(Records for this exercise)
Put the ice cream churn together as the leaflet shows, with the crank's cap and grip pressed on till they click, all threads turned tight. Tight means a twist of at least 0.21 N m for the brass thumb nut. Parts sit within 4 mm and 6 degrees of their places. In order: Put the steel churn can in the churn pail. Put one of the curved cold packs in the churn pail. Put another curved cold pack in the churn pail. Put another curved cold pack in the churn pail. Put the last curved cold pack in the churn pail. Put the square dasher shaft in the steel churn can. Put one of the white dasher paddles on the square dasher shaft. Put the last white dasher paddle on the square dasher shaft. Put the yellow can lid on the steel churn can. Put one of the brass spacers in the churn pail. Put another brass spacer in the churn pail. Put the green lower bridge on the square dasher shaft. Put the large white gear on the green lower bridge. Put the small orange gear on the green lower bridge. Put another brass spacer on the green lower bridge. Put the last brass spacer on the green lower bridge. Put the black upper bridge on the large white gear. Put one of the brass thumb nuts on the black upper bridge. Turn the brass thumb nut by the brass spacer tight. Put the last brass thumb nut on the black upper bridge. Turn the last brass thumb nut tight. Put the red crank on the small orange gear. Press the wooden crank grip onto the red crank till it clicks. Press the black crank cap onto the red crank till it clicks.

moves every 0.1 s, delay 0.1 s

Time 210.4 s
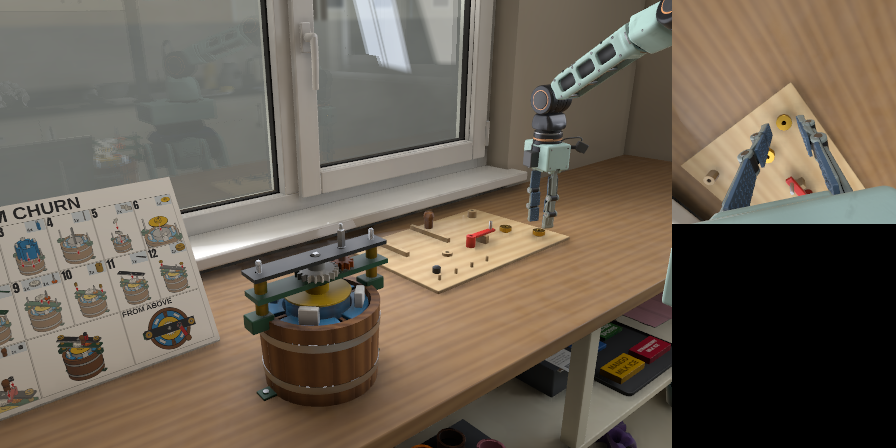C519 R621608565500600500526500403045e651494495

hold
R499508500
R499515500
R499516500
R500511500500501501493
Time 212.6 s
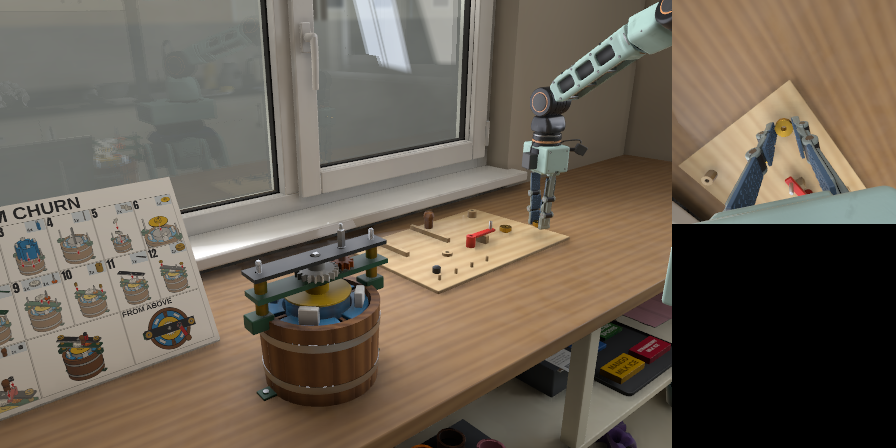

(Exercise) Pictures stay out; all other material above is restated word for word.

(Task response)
Put the ice cream churn together as the leaflet shows, with the crank's cap and grip pressed on till they click, all threads turned tight. Tight means a twist of at least 0.21 N m for the brass thumb nut. Parts sit within 4 mm and 6 degrees of their places. In order: Put the steel churn can in the churn pail. Put one of the curved cold packs in the churn pail. Put another curved cold pack in the churn pail. Put another curved cold pack in the churn pail. Put the last curved cold pack in the churn pail. Put the square dasher shaft in the steel churn can. Put one of the white dasher paddles on the square dasher shaft. Put the last white dasher paddle on the square dasher shaft. Put the yellow can lid on the steel churn can. Put one of the brass spacers in the churn pail. Put another brass spacer in the churn pail. Put the green lower bridge on the square dasher shaft. Put the large white gear on the green lower bridge. Put the small orange gear on the green lower bridge. Put another brass spacer on the green lower bridge. Put the last brass spacer on the green lower bridge. Put the black upper bridge on the large white gear. Put one of the brass thumb nuts on the black upper bridge. Turn the brass thumb nut by the brass spacer tight. Put the last brass thumb nut on the black upper bridge. Turn the last brass thumb nut tight. Put the red crank on the small orange gear. Press the wooden crank grip onto the red crank till it clicks. Press the black crank cap onto the red crank till it clicks.

moves every 0.1 s, delay 0.1 s

Time 210.4 s
C519 R621608565500600500526500403045e651494495

hold
R499508500
R499515500
R499516500
R500511500500501501493
Time 212.6 s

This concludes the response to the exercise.